# Show a model is complete but not free of arbitrage

Let $$\mathcal{F}=\{\Omega, \emptyset\}$$ be the trivial $$\sigma$$ -algebra, and consider the deterministic financial market model with zero interest rates, $$S_{0} \equiv 1$$, and $$n=1$$ additional asset $$S_{1}(t)=100+t$$. Show that this model is complete but not free of arbitrage.

Edit: can someone point me in the right direction. I am quite lost as it seems quite trivial to me.

For example to show that the model is not free of arbitrage, I can construct an arbitrage strategy as below:

At time t: $$\text{buy } K * S_{1}(t) = K * (100+t) \\ \text{cash} = - K * (100+t)$$

At time T: $$\text{sell } K * S_{1}(T) = K * (100+T) \\ \text{cash} = (K * (100+t)) - ( K * (100+t)) > 0$$

Hence arbitrage. But I am not sure if I am right or how to show that the model is complete.

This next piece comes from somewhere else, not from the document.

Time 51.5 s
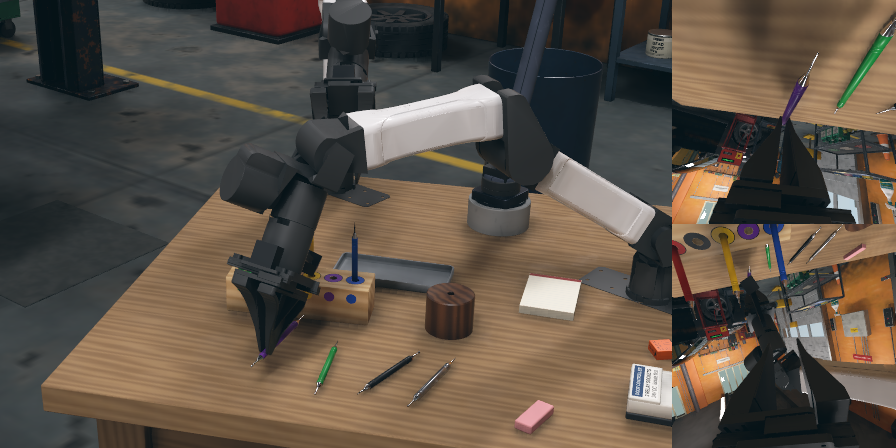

• The market is complete as there is no uncertainty but two riskless assets. For a more formal proof you could first state the definition of completeness you are referring to.
– fes
Aug 8, 2021 at 17:06
• @fesman hanks for your reply! The definition of completeness I am referring to is: - The market model is complete if, for any finite $T>0$, every $T$ -claim $\xi$ with bounded discounted payoff $\xi / S_{0}(T)$ is attainable. - If the market is complete, then every $T$ -claim $\xi$ with $\mathbb{E}_{\mathbb{Q}}\left[\frac{|\xi|}{S_{0}(T)}\right]<\infty$ is attainable. Aug 8, 2021 at 22:50
• You can attain payoff $\xi$ at $T$ e.g. using the first riskless asset by saving $\xi$ in the first period and then selling it at $T$. Hence the market is complete.
– fes
Aug 9, 2021 at 5:36
• @fesman Ah I see thank you. But is my arbitrage strategy valid to show that the model is not free of arbitrage? Aug 9, 2021 at 6:24
• For no-arbitrage, note that for $k\in\{0,1\}$, we have in your model: $\text{d}S_k(t)=r_k\text{d}t$, with $r_0=0$ and $r_1=1$. Then per Proposition 7.9 in Arbitrage Theory in Continuous Time (Björk, 2020, 4th Ed.), the model admits arbitrage, namely there can be only one riskless/deterministic asset/return in a market model to avoid arbitrage. Aug 9, 2021 at 9:15

There is no uncertainty. Assume at $$t=0$$ I buy one unit of asset $$1$$ and sell $$100$$ units of asset $$0$$. Moreover, at $$t=1$$, I close both positions. At $$t=0$$ my payoff is $$100-100=0$$ and at $$t=1$$, it is $$101-100=1$$. Hence there is arbitrage.
Assume I want to attain a payoff of $$\xi(T)$$ at period $$T$$. I can obtain this e.g. by investing $$\xi$$ in asset $$0$$ at $$t=0$$ and selling it at $$t=T$$. Because $$\xi(T)$$ is arbitrary the market is complete.